一線地秦兵十分英勇,隻可惜,他們地英勇在強力突進的項羽地鐵騎面前土崩瓦解,項羽手中丈八長的大戟如同索命地車輪,所過之處,皆爲肉醬,不管是秦軍中的披甲之士還是重甲兵或是統兵大将,在狂地項羽面前,直如草雞瓦狗,不堪一擊。
擋不住項羽,也就罷了,畢竟項羽這邊也隻是一支騎兵,欺負不了騎兵,那欺負步兵行不行?
依然不行。
無論是龍且、英布、季布還是鍾離昧、項莊,無一不是以一當百、當千、當萬的勇士,他們率領各自的部卒,如同五柄鋒利的尖刀,**了一盤散沙狀的秦軍之中,左沖右突,縱橫無敵,硬生生将五萬秦軍分割成了好幾大塊。
雖然秦軍在數量上占據了優勢,可是,他們被楚軍壓着打。
有組織對上無組織,戰果就是這樣輝煌。
此時,謝鴻他們,似乎被雙方給無視了。
無論是秦軍還是楚軍,對他們都采取無視的态度,當然,這與他們遊離在戰場之外不無關系。
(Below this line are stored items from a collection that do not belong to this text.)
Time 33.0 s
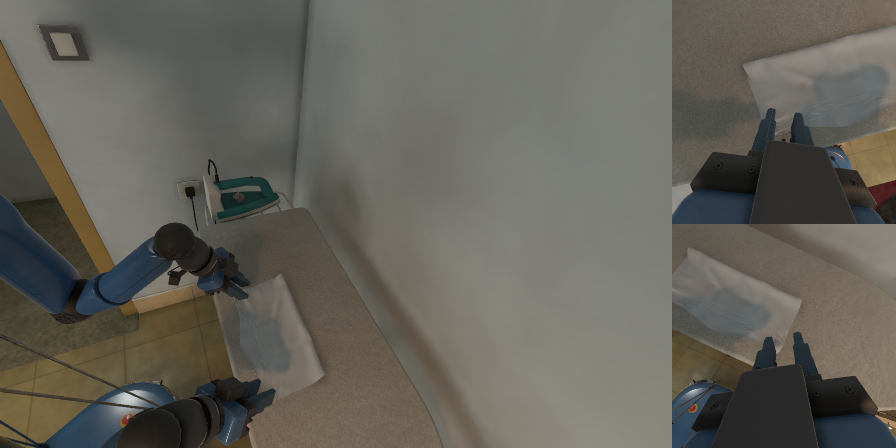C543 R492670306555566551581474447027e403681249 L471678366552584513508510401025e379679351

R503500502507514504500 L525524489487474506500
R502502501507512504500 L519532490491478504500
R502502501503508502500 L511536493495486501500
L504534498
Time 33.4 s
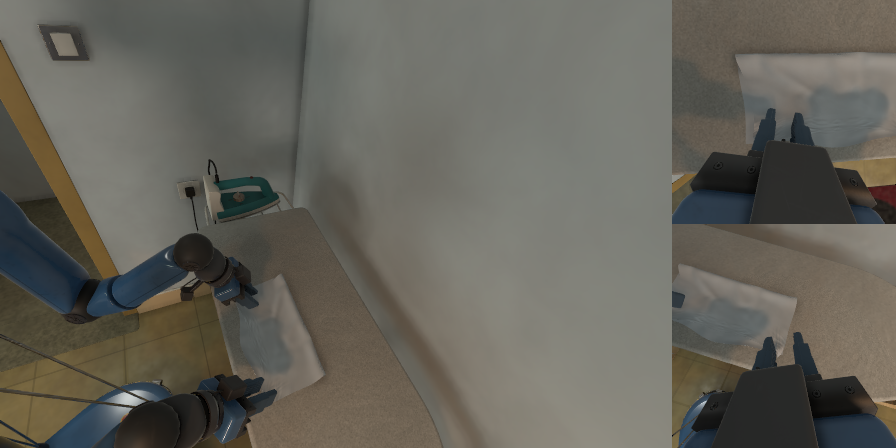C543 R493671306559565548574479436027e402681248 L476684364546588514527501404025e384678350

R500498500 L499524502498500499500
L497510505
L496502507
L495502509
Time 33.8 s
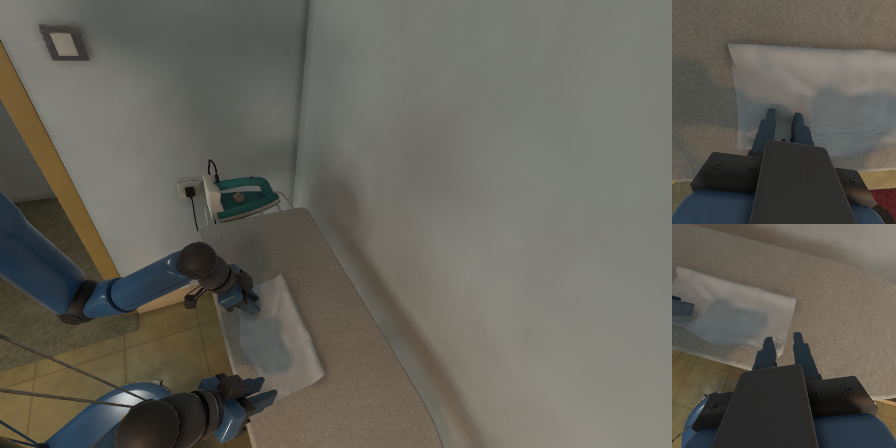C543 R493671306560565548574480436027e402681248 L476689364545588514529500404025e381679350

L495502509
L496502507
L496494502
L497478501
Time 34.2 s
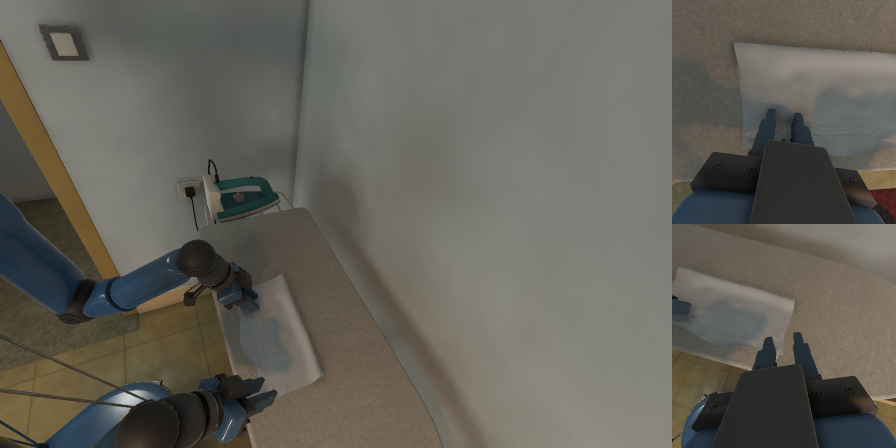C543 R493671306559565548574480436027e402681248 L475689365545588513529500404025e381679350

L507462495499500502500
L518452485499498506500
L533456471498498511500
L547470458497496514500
站在甬道上的殘月,說出了一句酸溜溜的話:“人多,力量大啊。”
謝鴻也頗爲感慨:“給我五千人,我就可以扭轉戰場的局面。”
“五千人,老大,你不會說的是秦軍吧?”歐陽風雲吃了一驚,“現在怕秦軍還有機動兵力,項羽的家底都已經騰空了。”
“不,項羽還有一支機動兵力,虞子期的五千人。”天殺突然開口,“就是不知道,虞子期能不能及時趕到戰場,若是他不能,怕一場血戰下來,楚軍也是慘勝。”
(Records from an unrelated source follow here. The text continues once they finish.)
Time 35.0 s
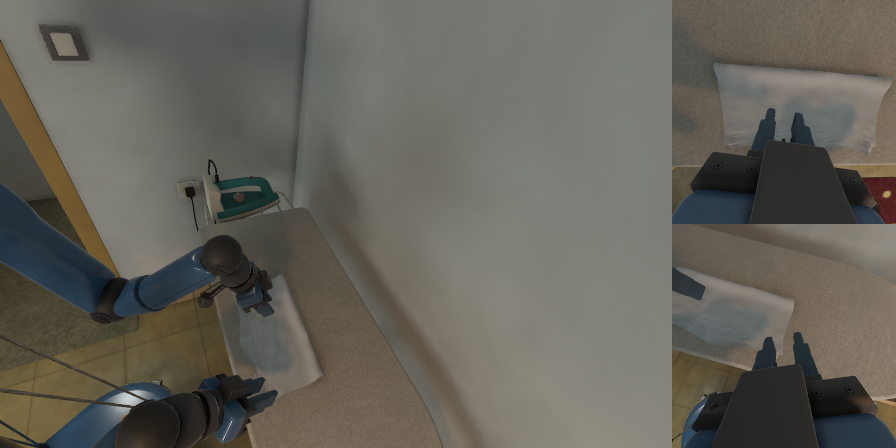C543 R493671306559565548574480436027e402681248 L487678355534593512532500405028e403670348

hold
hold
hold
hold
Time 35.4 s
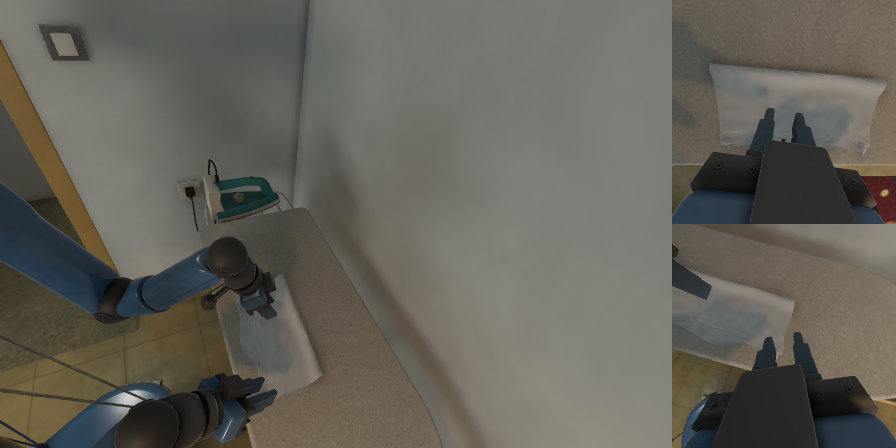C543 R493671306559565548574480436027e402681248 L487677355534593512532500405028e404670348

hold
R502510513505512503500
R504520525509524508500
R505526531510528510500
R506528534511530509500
“慘勝,隻要勝就可以了。”謝鴻搖搖頭,“隻要楚軍能保持常勝不敗的勢頭,哪怕隻有兩萬人,隻要他們能夠重創王離軍團,就足夠了。我們,不應該将目光隻盯在項羽身上,要知道,我們才是主角!”
“我們才是主角?”天殺愕然,“老大,我們一直一來就是主角啊,你這不是廢話嗎?”
廢話嗎?
謝鴻苦苦一笑,正因爲他沒有意識到這一點,才導緻玩家們損失這麽多。
可以說,這一仗,他們不應該參加的,即使參加,也不應該用這種方式參加。
“來了,虞子期來了。”殘月捅了一下謝鴻,“我們還要不要出手?”
“不用了。”謝鴻搖搖頭,“通知兄弟們,我們準備出。”
“出?”殘月愕然,“老大,你的新計劃是什麽,你還沒有通知我們呢?”
今日血戰,玩家銳減三百多人,隻剩下五百二十人,重新編組五隊,當即,謝鴻召開了臨時會議,将他的計劃托盤而出,現場啞然,半晌後,大家抱着試試看的心态,認可了謝鴻的計劃。
就這樣,謝鴻他們與趕回來支援的虞子期擦肩而過,他們的身後,是響徹雲霄的楚軍的呐喊聲。
項羽的霸業,看起來是那麽的近在咫尺。